Alright @jude I have taken a look at that document. Thank you again for your time in sharing your knowledge and providing me this resource. It is very informative, well-written, and impressive. I am not saying this in regards to the scope and structure, but in vision. Hats off to everyone there for putting this together.
Also, I have to say that as someone who has a bit of a historical addiction to domain name registrations (seriously, it’s a problem LOL), this is especially appealing to me.
So if I understand correctly, it would seem that the reason my username is publicly exposed is to adhere to the DID?
EDIT: Turns out my concern here is in the wire format.
This does make sense and I understand this aspect, but () I want to be clear in my concern here. It might be due to my newfound interest in the technical workings of blockchains and I could be suffering from ill-conceived notions as I have not entirely groked this subject yet, so I appreciate any further patience you can lend in this regard.
It would seem to me that some information is not readily available to the user from a “vanilla” explorer, as you called it, but the user name is. Even if this is to adhere to a standard, it seems incongruent with the nature of blockchain which is intended (from what I understand) to be anonymous. That’s the primary concern.
The secondary concerns stem from the primary, of course. If someone can see the id, they know without much work that:
- This is a blockstack message (or at least, a message used by blockstack).
- This is a blockstack message about a blockstack user.
- This message can be used to build an intelligence profile around this information, for whatever purpose (and it’s usually not for a good thing).
Further, this party knows that since blockstack exposes this information in a public manner for this aspect of their system, that there must be other aspects of the blockstack system that also provides additional, exposed information that could in turn lead to other vectors of interest, intelligence gathering, and possible attack.
Additionally, I would tend to think that if another service could build a similar offering that does not expose such information in a publicly accessible way, it would gain more interest and subsequent traction in the marketplace in comparison to blockstack’s offering, as it would protect the customer information that is enrolled in it (and therefore circumvent the concerns outlined above and more).

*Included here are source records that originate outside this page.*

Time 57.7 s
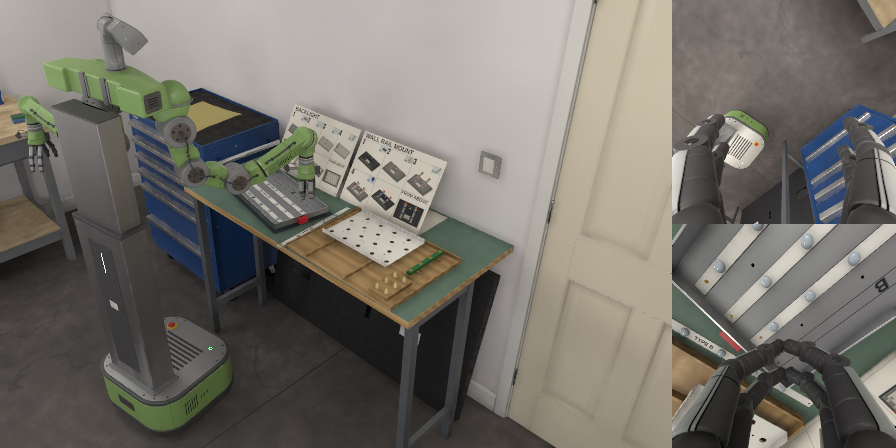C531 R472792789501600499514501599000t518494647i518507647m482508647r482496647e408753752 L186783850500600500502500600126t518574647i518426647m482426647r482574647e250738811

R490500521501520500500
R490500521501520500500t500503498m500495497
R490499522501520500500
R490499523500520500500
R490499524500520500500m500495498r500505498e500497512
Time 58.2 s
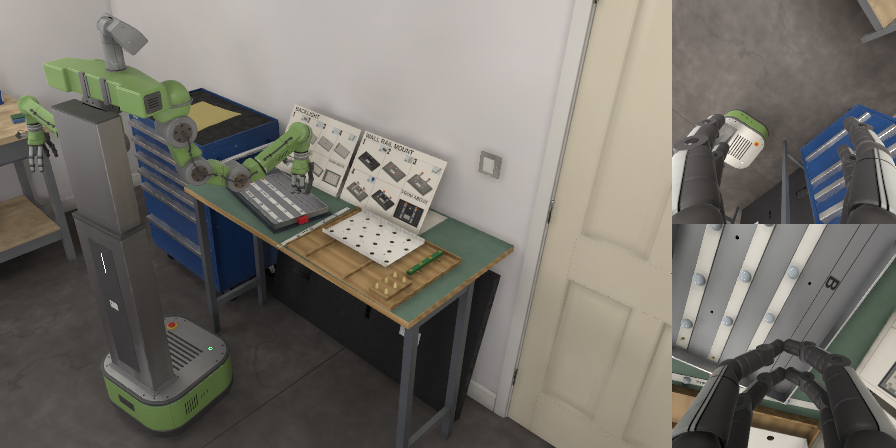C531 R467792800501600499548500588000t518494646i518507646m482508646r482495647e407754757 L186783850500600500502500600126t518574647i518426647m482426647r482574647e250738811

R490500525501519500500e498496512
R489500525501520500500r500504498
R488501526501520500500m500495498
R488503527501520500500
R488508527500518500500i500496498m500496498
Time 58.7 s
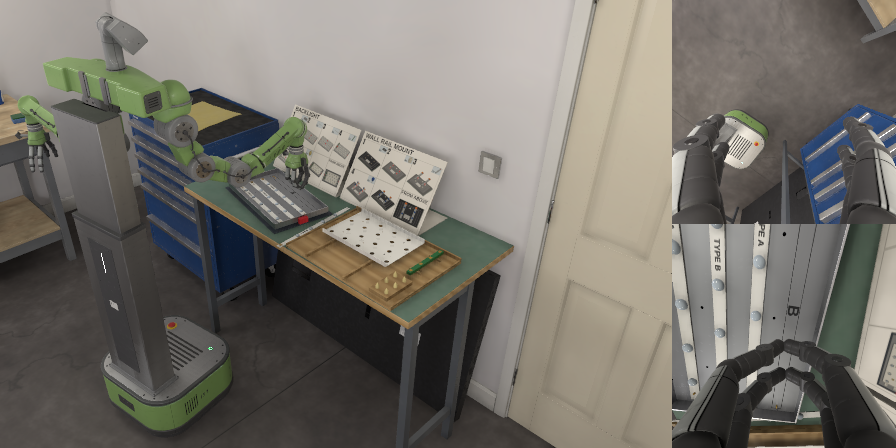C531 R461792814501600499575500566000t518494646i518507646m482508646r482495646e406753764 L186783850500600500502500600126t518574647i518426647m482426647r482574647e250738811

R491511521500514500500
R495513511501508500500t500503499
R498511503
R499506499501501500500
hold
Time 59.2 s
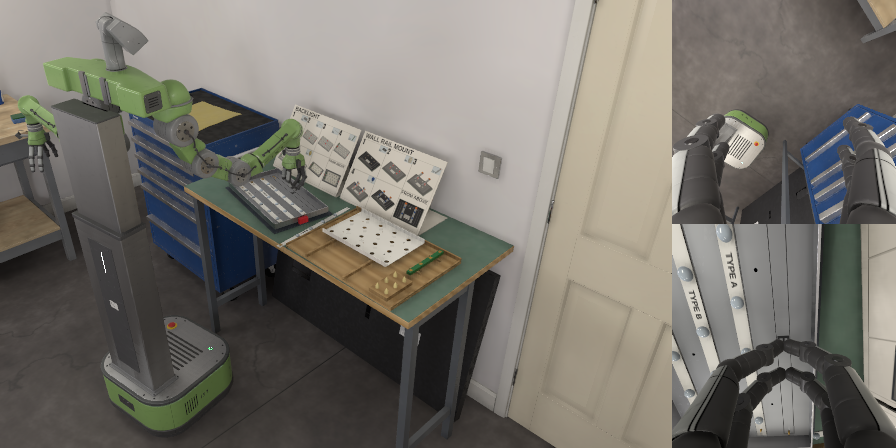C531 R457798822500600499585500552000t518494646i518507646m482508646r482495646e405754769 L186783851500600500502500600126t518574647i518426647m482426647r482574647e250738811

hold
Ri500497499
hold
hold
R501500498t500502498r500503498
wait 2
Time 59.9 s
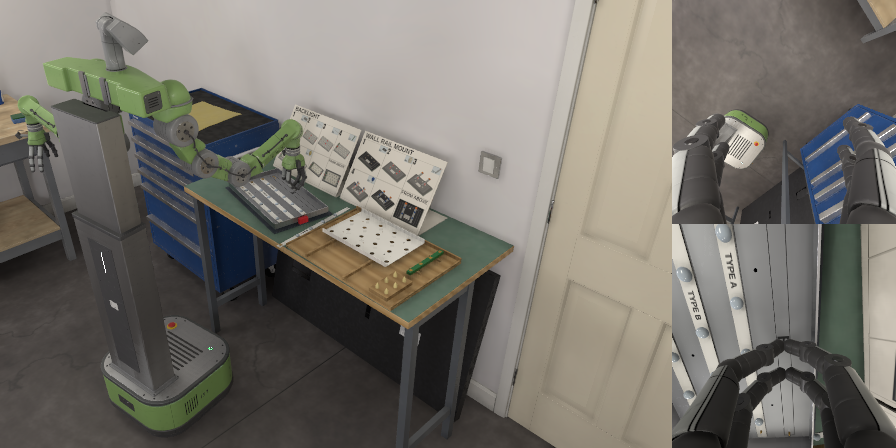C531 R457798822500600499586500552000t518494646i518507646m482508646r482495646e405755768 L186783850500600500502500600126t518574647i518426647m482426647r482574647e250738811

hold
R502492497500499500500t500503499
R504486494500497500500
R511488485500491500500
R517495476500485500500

I hope that helps clarify my concern here and makes sense to you. Again, my (mis)understanding here could be completely due to my newb status, but my concern was the same as before when I mentioned it. Reading the very commendable document you provided seems to explain the use of it, but does not seem to explain away the concern I have on why it is used in a way that offers exposure to potential nefarious tracers and parties.
Please feel free to let me know what I have fundamentally misunderstood here and/or to correct what I have misunderstood, which, incidentally, has been the story of my life lately.